🤖 AI Summary
This work addresses the challenge of achieving high-fidelity, general-purpose multi-skill execution on real humanoid robots, where motion diversity often compromises tracking accuracy and physical feasibility. To overcome this, the authors propose OmniXtreme, a framework that decouples general motion skill learning from physics-aware execution refinement. First, a high-capacity flow-matching strategy learns a diverse repertoire of motions; subsequently, an actuator-aware sim-to-real refinement stage enhances real-world deployability. This approach breaks the longstanding trade-off between fidelity and scalability, enabling, for the first time, stable execution of multiple extreme, high-difficulty maneuvers on a single real humanoid policy.

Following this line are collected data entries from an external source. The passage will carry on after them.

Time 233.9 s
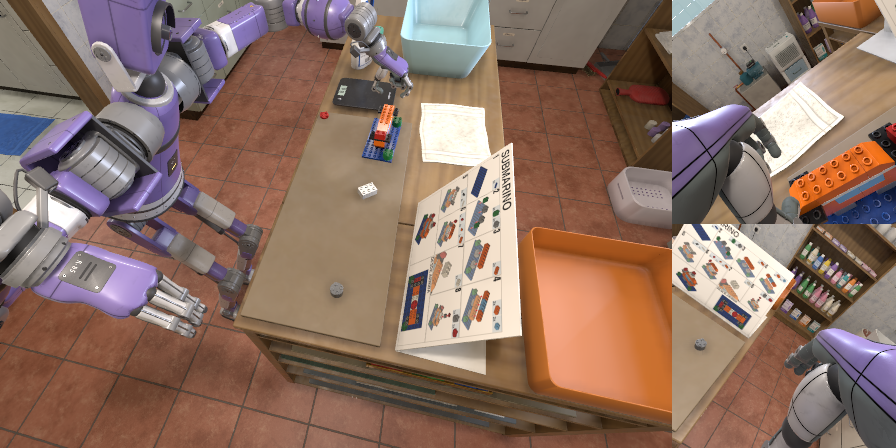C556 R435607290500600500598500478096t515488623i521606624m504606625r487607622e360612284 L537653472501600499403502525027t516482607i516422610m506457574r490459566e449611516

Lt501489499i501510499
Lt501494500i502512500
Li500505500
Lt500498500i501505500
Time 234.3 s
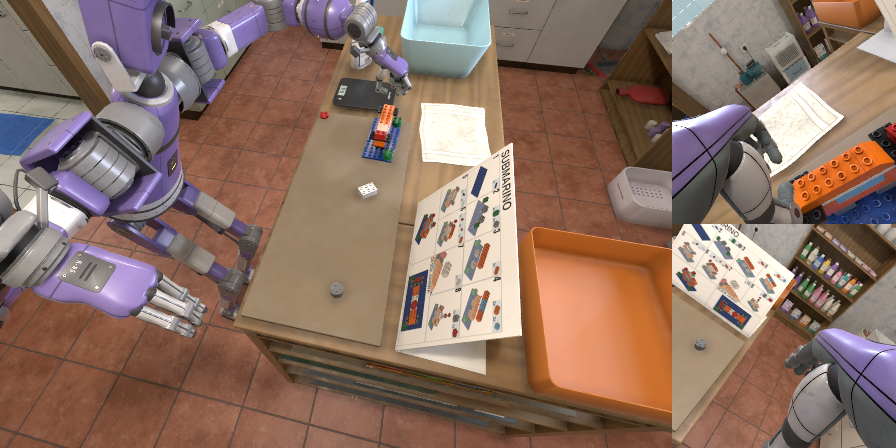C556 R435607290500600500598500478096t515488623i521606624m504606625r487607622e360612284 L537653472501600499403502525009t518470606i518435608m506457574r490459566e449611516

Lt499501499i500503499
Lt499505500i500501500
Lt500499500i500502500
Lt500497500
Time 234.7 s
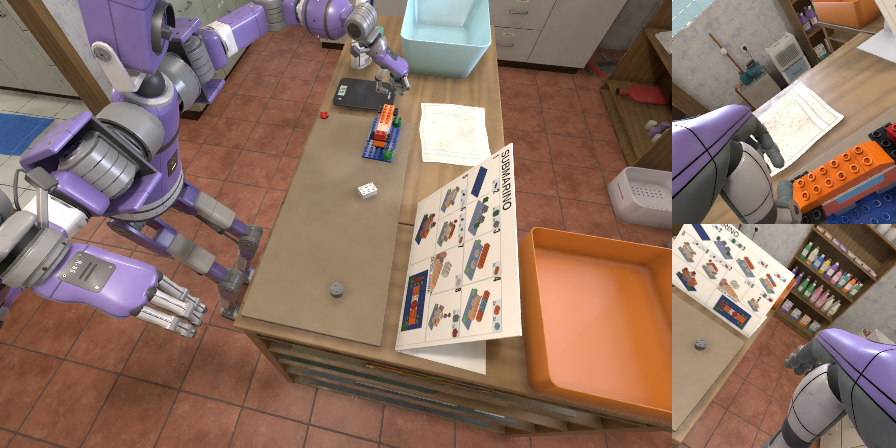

The method demonstrates strong generalization and robustness by maintaining high tracking fidelity across a challenging motion dataset.
📝 Abstract
High-fidelity motion tracking serves as the ultimate litmus test for generalizable, human-level motor skills. However, current policies often hit a"generality barrier": as motion libraries scale in diversity, tracking fidelity inevitably collapses - especially for real-world deployment of high-dynamic motions. We identify this failure as the result of two compounding factors: the learning bottleneck in scaling multi-motion optimization and the physical executability constraints that arise in real-world actuation. To overcome these challenges, we introduce OmniXtreme, a scalable framework that decouples general motor skill learning from sim-to-real physical skill refinement. Our approach uses a flow-matching policy with high-capacity architectures to scale representation capacity without interference-intensive multi-motion RL optimization, followed by an actuation-aware refinement phase that ensures robust performance on physical hardware. Extensive experiments demonstrate that OmniXtreme maintains high-fidelity tracking across diverse, high-difficulty datasets. On real robots, the unified policy successfully executes multiple extreme motions, effectively breaking the long-standing fidelity-scalability trade-off in high-dynamic humanoid control.